Abt-Berthold-Dietmayr-Straße 1 Melk 3390 AT




Germknödel recipe

A delicious recipe for Germknödel, a favorite Austrian winter treat. Use an Austrian-made Stroh rum in this recipe to give it its authentic flavor.

Germknödel is a plum stuffed and then steamed bread roll that sits in a pool of crème anglaise topped with poppy seeds. A great fall twist could be a roll stuffed with a sweet pumpkin filling topped with cinnamon sugar!
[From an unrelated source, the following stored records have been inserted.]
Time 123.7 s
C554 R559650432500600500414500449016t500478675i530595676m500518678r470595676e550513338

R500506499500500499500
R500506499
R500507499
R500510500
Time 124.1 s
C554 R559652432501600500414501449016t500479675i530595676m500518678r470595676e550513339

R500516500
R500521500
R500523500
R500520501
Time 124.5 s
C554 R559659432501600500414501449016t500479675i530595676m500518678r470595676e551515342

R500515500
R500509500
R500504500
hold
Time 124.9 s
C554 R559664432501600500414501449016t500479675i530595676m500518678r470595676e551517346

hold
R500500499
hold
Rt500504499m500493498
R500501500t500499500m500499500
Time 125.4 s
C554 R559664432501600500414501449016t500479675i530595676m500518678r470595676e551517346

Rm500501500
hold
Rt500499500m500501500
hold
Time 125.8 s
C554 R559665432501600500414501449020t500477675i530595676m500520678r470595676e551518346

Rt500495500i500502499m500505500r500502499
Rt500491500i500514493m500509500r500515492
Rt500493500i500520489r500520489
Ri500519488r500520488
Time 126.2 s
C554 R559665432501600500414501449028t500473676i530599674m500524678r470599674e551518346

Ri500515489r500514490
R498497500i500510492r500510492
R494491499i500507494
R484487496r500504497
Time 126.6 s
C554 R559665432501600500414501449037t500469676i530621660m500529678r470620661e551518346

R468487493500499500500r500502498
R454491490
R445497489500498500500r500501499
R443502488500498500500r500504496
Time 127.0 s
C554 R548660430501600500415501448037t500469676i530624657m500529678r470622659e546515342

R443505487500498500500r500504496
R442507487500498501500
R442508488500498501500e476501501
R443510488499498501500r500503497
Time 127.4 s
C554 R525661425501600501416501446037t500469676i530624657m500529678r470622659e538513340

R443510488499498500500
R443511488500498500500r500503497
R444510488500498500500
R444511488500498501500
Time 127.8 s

For the steamed yeast dumplings

  • 500 g strong white flour

  • 7 g dried yeast

  • 1 tsp salt

  • 65 g sugar

  • 70 g butter melted

  • 250 g whole milk warmed

  • 1 egg yolk

  • 1 egg

  • 1 lemon zest

  • Vanilla seeds from 1/2 vanilla pod
    or 1/2 tsp vanilla extract


For the filling

  • 300 g Powidl (plum jam)

  • 1 tbsp rum

  • Powidl

To serve

  • 150 g poppy seeds ground

  • Icing sugar

  • Homemade vanilla sauce


How to make Germknödel

  1. Combine all dumpling ingredients and knead for about 10 minutes. You should have a soft, smooth, workable dough – not too sticky and not too dry.

  2. Place the dough in a plastic bowl, cover and leave to rise somewhere warm for an hour or two until it has doubled in size. How quickly the rise happens depends on the temperature in the room, so be patient in case it takes a little longer.

  3. In a small bowl, mix Powidl and rum.

  4. Lightly flour a clean work surface and turn out the dough.

  5. Punch down the dough, form the dough into a sausage shape and divide into 10 pieces with your dough scraper.

  6. Flatten each piece with your hand.

  7. Place a teaspoon of Powidl mixture into the centre of the flat round dough piece.

  8. Bring up the sides of the dough around the plum jam and seal well by pinching the edges.

  9. Place each dumpling onto the floured work surface or baking sheet, cover with a dish towel and leave to prove for about 30 minutes to 1 hour. The Germknödel should have visibly risen before you continue.

  10. Prepare the vanilla sauce while you wait.

  11. Bring a large pan of water to the boil and use a steamer (I use a bamboo steamer) lined with baking paper to steam the dumplings for 15 minutes. I can fit four dumplings into my steamer at a time. Make sure you cover the steamer with a lid.

  12. If you don’t have a steamer, you can use a cotton dish towel which you put over the pan. Secure it with twine and make sure the cloth isn’t exposed to the heat source. Place the dumplings onto the cloth and cover with a second pot.

  13. Serve and enjoy straight away. Pour over hot vanilla sauce and sprinkle with a mix of ground poppy seeds and icing sugar.